The proud grain, which must be called a blade now, had plenty of change and company after this. It grew taller and taller every day, and made a great many new acquaintances as the weather grew warmer. These were little gold and green beetles living near it, who often passed it, and now and then stopped to talk a little about their children and their journeys under the soil. Birds dropped down from the sky sometimes to gossip and twitter of the nests they were building in the apple-trees, and the new songs they were learning to sing.
Once, on a very warm day, a great golden butterfly, floating by on his large lovely wings, fluttered down softly and lit on the proud blade, who felt so much prouder when he did it that she trembled for joy.
“He admires me more than all the rest in the field, you see,” it said, haughtily. “That is because I am so green.”
“If I were you,” said the learned blade, in its modest way, “I believe I would not talk so much about being green. People will make such ill-natured remarks when one speaks often of one’s self.”
“I am above such people,” said the proud blade “I can find nothing more interesting to talk of than myself.”
As time went on, it was delighted to find that it grew taller than any other blade in the field, and threw out other blades; and at last there grew out at the top of its stalk ever so many plump, new little grains, all fitting closely together, and wearing tight little green covers.
“Look at me!” it said then. “I am the queen of all the wheat. I have a crown.”
“No.” said its learned companion. “You are now an ear of wheat.”
And in a short time all the other stalks wore the same kind of crown, and it found out that the learned blade was right, and that it was only an ear, after all.
And now the weather had grown still warmer and the trees were covered with leaves, and the birds sang and built their nests in them and laid their little blue eggs, and in time, wonderful to relate, there came baby birds, that were always opening their mouths for food, and crying “peep, peep,” to their fathers and mothers. There were more butterflies floating about on their amber and purple wings, and the gold and green beetles were so busy they had no time to talk.
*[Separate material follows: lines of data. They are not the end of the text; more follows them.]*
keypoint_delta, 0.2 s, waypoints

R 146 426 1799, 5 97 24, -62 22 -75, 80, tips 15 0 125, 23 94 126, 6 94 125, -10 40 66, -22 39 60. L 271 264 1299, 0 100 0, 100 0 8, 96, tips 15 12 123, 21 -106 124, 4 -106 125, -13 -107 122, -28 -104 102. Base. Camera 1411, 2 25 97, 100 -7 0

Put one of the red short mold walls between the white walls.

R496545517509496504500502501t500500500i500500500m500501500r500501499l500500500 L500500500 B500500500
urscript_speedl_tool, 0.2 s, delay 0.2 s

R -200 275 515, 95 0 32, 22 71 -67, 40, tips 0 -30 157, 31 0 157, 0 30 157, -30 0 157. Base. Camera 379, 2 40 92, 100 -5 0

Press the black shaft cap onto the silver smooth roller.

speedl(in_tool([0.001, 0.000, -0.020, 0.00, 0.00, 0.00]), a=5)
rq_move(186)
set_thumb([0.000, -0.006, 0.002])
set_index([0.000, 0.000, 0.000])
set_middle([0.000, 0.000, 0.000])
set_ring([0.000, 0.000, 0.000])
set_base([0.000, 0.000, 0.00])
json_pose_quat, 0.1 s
“Well!” said the proud ear of wheat (you remember it was an ear by this time) to its companion one day. “You see, you were right again. I am not so green as I was. I am turning yellow–but yellow is the colour of gold, and I don’t object to looking like gold.”
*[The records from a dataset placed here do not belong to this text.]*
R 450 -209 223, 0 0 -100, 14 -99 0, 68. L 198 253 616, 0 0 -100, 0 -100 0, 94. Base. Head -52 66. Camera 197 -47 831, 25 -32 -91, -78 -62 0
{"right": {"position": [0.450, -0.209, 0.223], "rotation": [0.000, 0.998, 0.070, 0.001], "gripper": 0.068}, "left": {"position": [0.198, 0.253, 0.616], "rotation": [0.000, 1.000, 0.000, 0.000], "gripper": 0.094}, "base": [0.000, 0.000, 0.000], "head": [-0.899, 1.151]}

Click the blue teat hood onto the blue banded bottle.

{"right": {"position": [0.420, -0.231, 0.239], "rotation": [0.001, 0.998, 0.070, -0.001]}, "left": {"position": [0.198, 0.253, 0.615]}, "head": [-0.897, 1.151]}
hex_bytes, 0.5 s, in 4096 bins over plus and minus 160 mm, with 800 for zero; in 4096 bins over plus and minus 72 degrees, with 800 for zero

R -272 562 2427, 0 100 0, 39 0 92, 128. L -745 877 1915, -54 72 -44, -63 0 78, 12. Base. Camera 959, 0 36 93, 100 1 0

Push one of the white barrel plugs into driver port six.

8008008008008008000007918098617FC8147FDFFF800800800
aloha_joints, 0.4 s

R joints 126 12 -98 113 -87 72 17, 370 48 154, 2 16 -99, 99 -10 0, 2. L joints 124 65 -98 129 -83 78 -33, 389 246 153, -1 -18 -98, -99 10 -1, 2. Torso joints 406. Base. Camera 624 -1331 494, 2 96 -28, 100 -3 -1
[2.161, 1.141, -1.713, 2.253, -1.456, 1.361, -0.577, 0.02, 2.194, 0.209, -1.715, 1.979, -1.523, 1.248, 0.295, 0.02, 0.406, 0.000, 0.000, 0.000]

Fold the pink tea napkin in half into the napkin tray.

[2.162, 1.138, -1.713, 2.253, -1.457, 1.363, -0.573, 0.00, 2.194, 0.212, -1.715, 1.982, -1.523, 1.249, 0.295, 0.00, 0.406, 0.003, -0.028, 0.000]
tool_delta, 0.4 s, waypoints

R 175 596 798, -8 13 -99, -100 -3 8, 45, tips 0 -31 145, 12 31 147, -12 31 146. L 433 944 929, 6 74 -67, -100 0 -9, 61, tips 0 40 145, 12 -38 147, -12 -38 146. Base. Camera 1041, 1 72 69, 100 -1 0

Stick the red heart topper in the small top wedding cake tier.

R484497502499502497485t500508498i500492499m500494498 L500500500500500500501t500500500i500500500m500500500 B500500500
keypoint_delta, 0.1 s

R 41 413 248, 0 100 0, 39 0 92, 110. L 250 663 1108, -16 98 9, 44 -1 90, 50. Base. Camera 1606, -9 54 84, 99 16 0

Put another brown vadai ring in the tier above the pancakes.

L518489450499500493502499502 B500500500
“You will soon be ripe,” said its friend.
“And what will happen then?”
“The reaping-machine will come and cut you down, and other strange things will happen.”
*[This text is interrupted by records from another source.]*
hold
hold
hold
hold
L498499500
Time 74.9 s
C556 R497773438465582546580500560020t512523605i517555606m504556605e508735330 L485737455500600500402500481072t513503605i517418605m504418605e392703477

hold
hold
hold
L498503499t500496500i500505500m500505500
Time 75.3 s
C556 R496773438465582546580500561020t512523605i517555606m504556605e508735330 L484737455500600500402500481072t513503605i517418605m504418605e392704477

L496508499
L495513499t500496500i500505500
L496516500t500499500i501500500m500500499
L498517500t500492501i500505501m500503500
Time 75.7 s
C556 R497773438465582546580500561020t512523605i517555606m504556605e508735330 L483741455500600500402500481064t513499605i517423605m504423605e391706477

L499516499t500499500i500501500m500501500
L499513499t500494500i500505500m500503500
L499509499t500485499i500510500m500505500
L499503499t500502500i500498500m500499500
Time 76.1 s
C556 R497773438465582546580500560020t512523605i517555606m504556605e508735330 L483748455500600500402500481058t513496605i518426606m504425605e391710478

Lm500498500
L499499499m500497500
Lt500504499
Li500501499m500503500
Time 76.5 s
“There I make a stand,” said the proud ear, “I will not be cut down.”
But it was just as the wise ear said it would be. Not long after a reaping-machine was brought and driven back and forth in the fields, and down went all the wheat ears before the great knives. But it did not hurt the wheat, of course, and only the proud ear felt angry.
“I am the colour of gold,” it said, “and yet they have dared to cut me down. What will they do next, I wonder?”
What they did next was to bunch it up with other wheat and tie it and stack it together, and then it was carried in a waggon and laid in the barn.
Then there was a great bustle after a while. The farmer’s wife and daughters and her two servants began to work as hard as they could.